My script so far is this. It fill the database if there are always 7 records on a result(i tested with three, keep that in mind)
import urllib.parse
import urllib.request
import re
import sys
import psycopg2 as dbapi
url = 'https://easy.dans.knaw.nl/ui/'
values = {'wicket:bookmarkablePage':':nl.knaw.dans.easy.web.search.pages.PublicSearchResultPage',
'q' : 'opgraving'}
data = urllib.parse.urlencode(values)
data = data.encode('utf-8')
headers = {}
headers['User-Agent'] = 'Mozilla/5.0 (X11; Linux i686) AppleWebKit/537.17 (KHTML, like Gecko) Chrome/24.0.1312.27 Safari/537.17'
req = urllib.request.Request(url,data, headers =headers)

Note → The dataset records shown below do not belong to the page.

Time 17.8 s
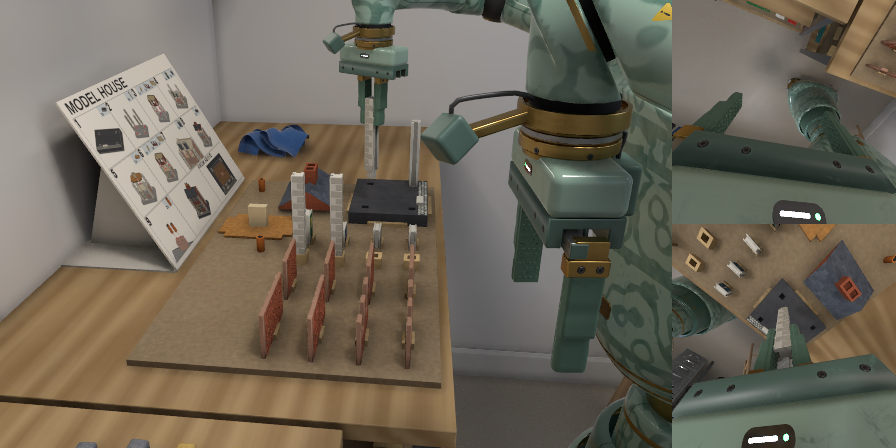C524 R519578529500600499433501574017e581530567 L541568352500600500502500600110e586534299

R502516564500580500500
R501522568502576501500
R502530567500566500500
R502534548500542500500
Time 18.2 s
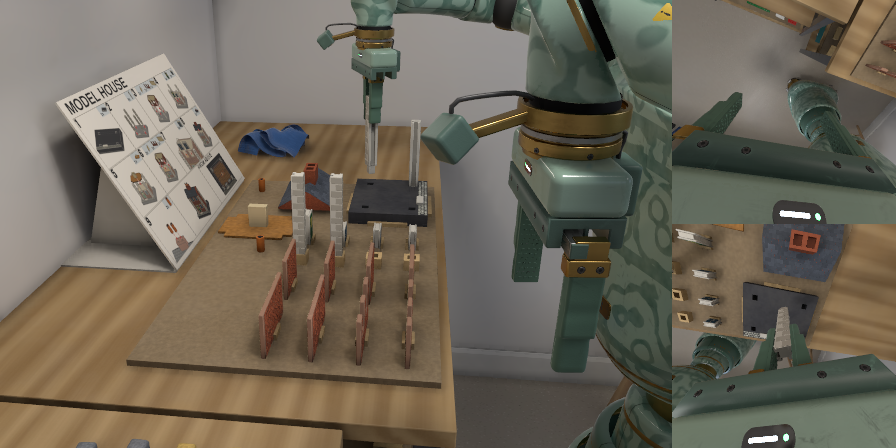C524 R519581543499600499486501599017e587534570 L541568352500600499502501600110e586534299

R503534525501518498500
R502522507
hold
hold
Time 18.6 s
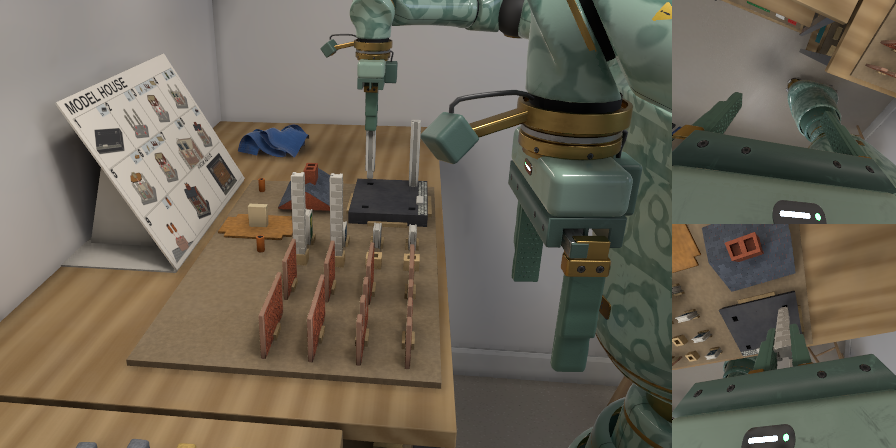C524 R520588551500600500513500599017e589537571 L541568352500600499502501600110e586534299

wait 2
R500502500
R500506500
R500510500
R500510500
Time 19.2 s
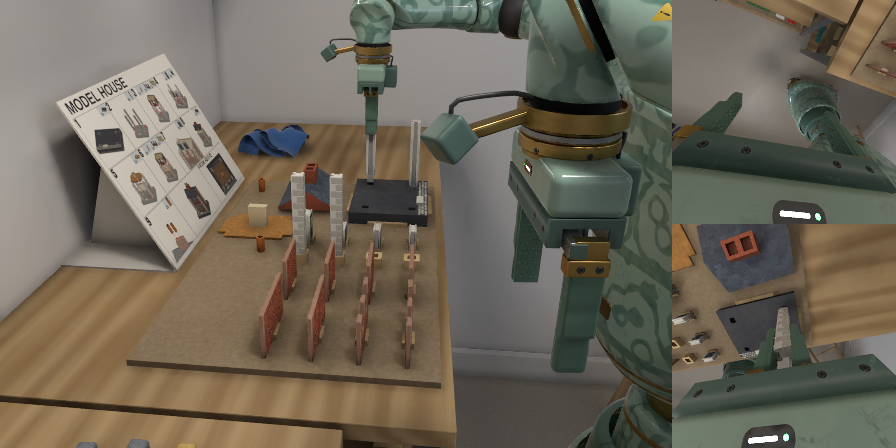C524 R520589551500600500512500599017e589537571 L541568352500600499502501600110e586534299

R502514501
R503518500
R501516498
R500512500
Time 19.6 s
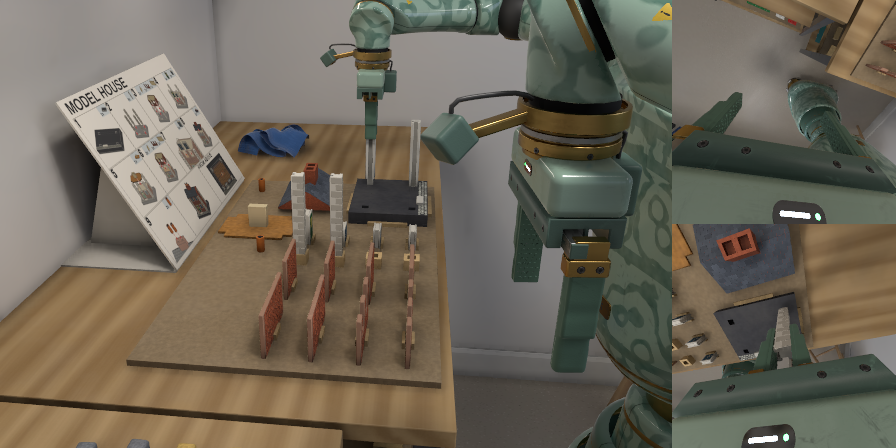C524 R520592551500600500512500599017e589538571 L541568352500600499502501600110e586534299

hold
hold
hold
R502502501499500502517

resp = urllib.request.urlopen(req)
respData = resp.read()
saveRecord= open('C:/Users/berend/Desktop/record.txt','w')
record = re.findall(r'<dd>(.*?)</dd>',str(respData))
for item in record:
saveRecord.write("%s\n" % item)
saveRecord.close()
fin = open("C:/Users/berend/Desktop/record.txt",'r')
fit = open("C:/Users/berend/Desktop/record_schoon.txt",'w')

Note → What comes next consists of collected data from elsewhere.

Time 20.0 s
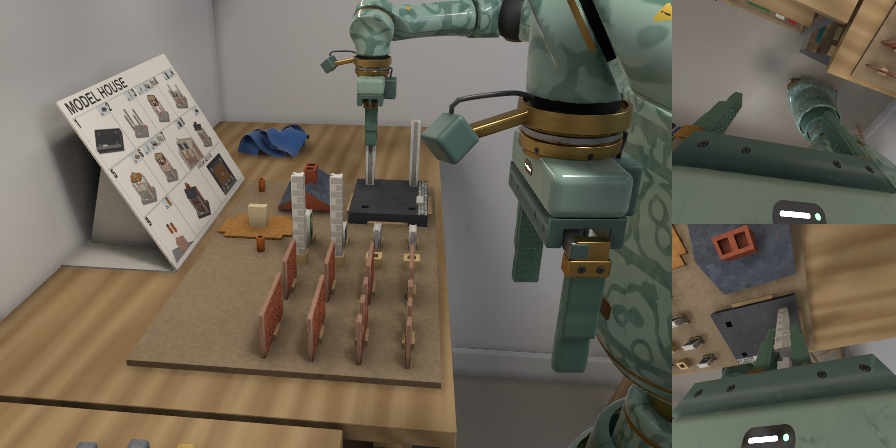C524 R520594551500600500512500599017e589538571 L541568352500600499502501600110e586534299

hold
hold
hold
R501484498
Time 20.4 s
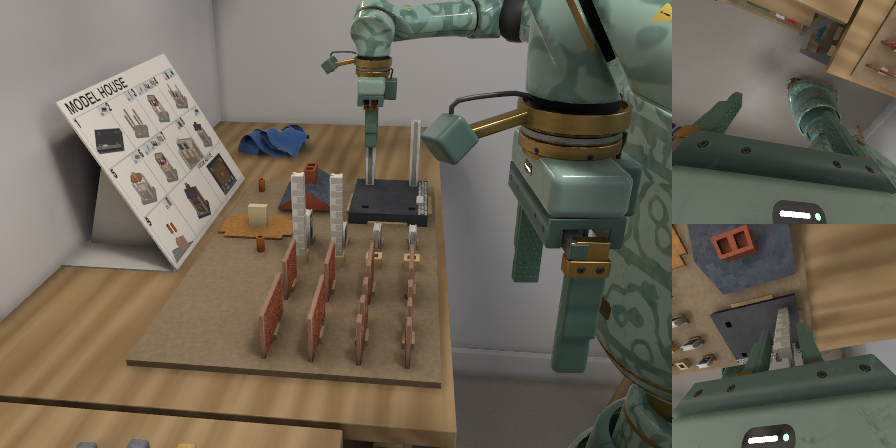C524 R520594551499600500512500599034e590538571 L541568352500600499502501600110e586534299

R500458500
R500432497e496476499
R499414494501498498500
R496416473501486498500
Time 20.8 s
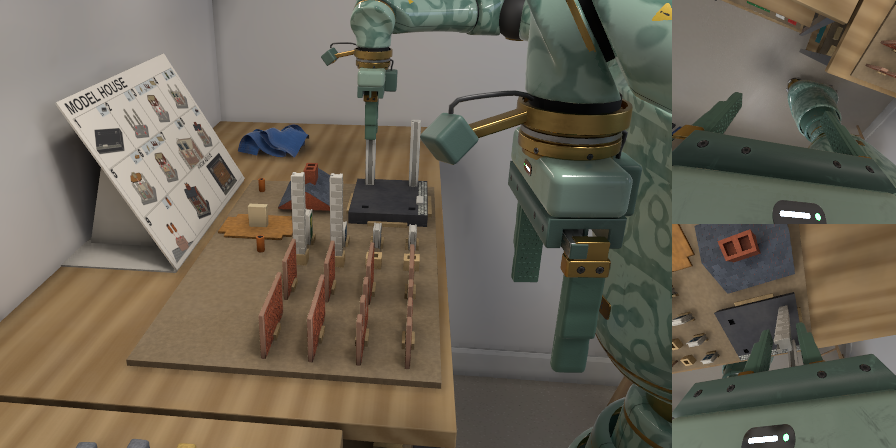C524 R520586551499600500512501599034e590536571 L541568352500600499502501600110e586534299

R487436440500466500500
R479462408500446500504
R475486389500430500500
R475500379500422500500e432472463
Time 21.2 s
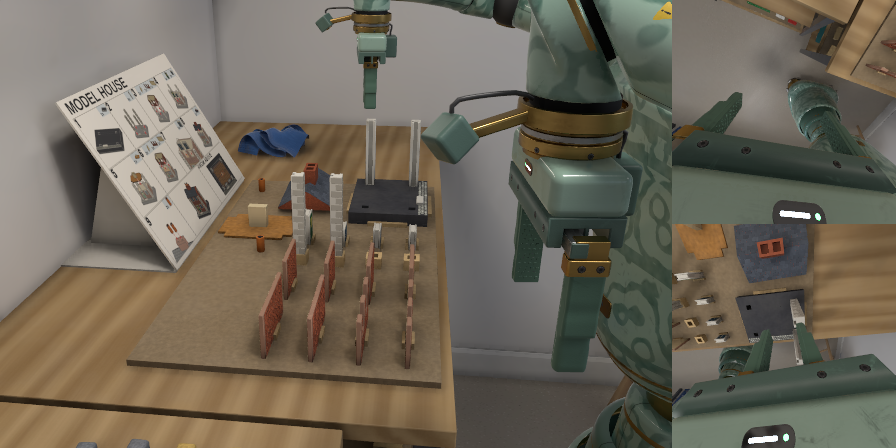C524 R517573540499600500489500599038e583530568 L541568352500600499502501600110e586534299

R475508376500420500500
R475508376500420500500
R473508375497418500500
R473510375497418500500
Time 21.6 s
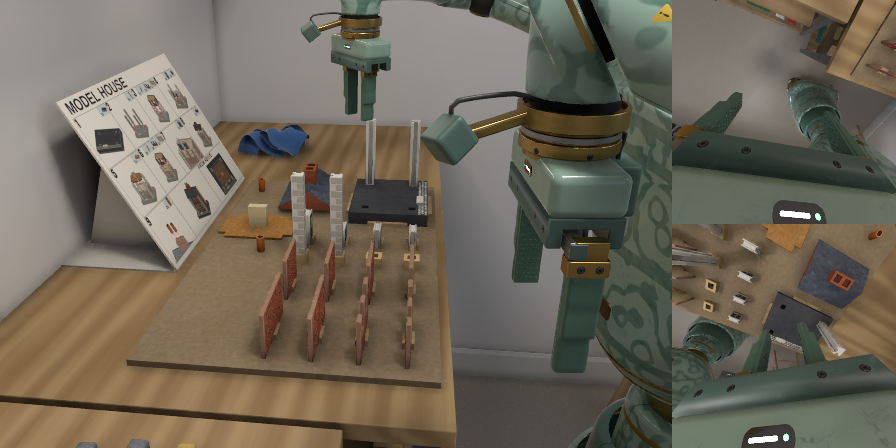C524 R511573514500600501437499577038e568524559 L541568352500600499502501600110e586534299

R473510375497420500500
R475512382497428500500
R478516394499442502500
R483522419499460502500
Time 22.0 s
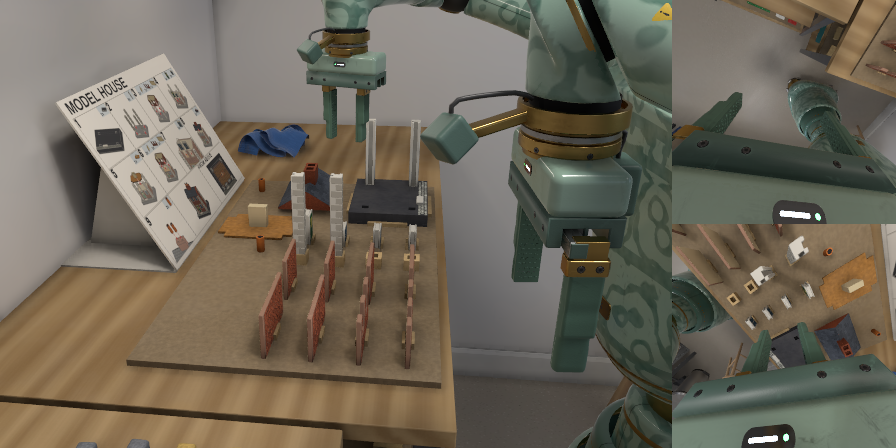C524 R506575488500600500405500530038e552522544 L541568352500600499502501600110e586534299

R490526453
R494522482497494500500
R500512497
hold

delete_list = ['</em>', '[',']','<em>','</span>', '<span>', '\\n']
for line in fin:
for word in delete_list:
line = line.replace(word, "")
fit.write(line)
fin.close()
fit.close()
open_record= open('C:/Users/berend/Desktop/record_schoon.txt','r')

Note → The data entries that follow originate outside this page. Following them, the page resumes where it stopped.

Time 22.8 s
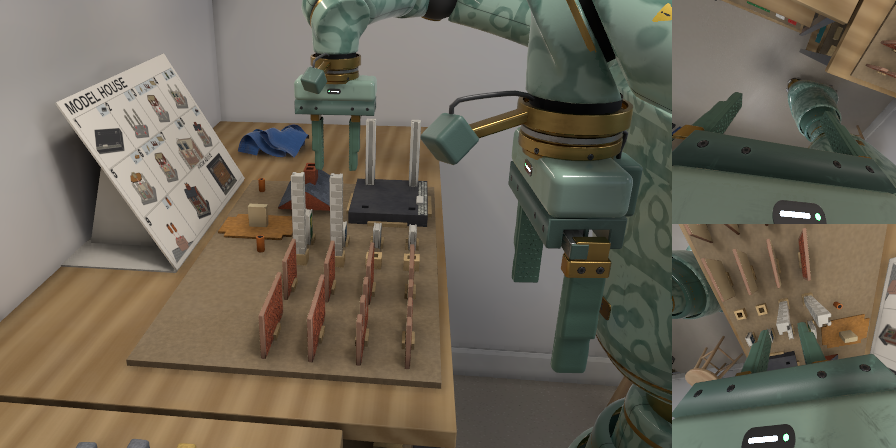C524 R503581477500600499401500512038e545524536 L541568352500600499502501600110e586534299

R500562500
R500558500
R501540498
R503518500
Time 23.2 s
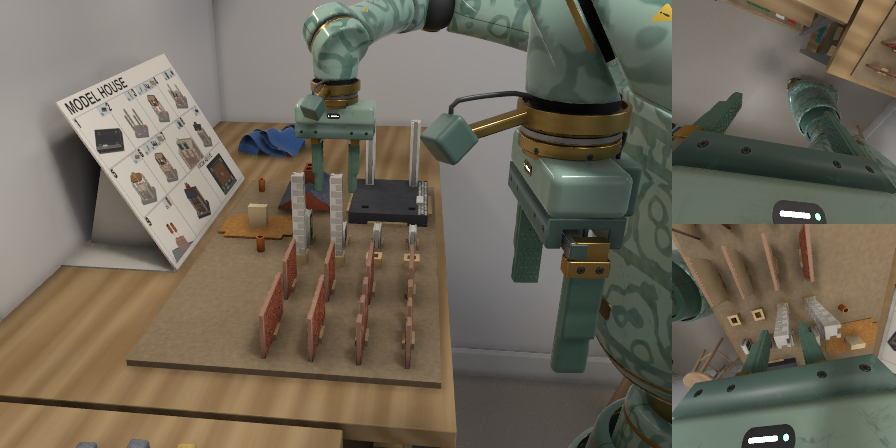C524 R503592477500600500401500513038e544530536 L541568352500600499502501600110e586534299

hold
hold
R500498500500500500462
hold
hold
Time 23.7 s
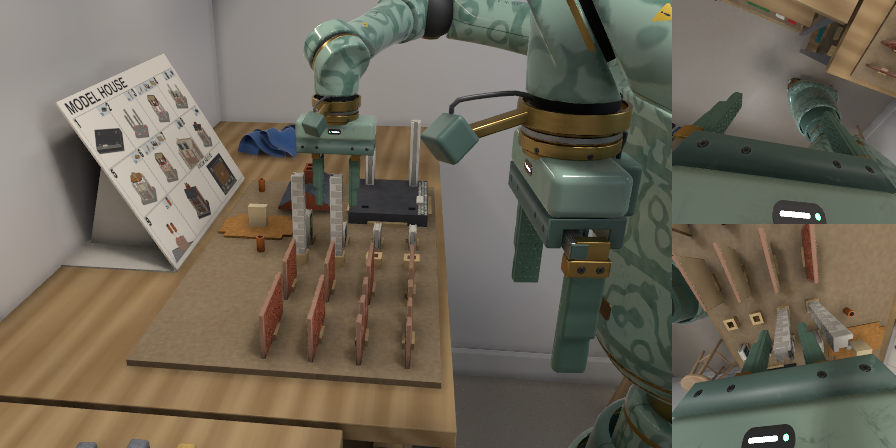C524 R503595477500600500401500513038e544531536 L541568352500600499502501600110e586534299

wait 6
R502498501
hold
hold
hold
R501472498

content = list(open_record)
print(len(content))
open_record.close()
n = 3
for i in range(0, len(content), 3):
q= content[i:i+n]
con = dbapi.connect(database='import', user='postgres', password='xxx')
cur = con.cursor()
cur.execute("INSERT into import VALUES (%s,%s,%s)",q)
con.commit()
The first 3 results:
2000
Groenewoudt, B.J.; Deeben, J.H.C.; Velde, H.M. van der
100% relevant
Na verkennend onderzoek in 1996 en een grootschalige opgraving met uitgebreid bodemkundig
opgraving
Archaeology
Open (registered users)
2001-09
Peters, F.J.C.; Peeters, J.H.M.
100% relevant
opgraving
Archaeology
Open (registered users)
2008
Jacobs, E.; Burnier, C.Y.
100% relevant
OPGRAVING
Archaeology
Open (registered users)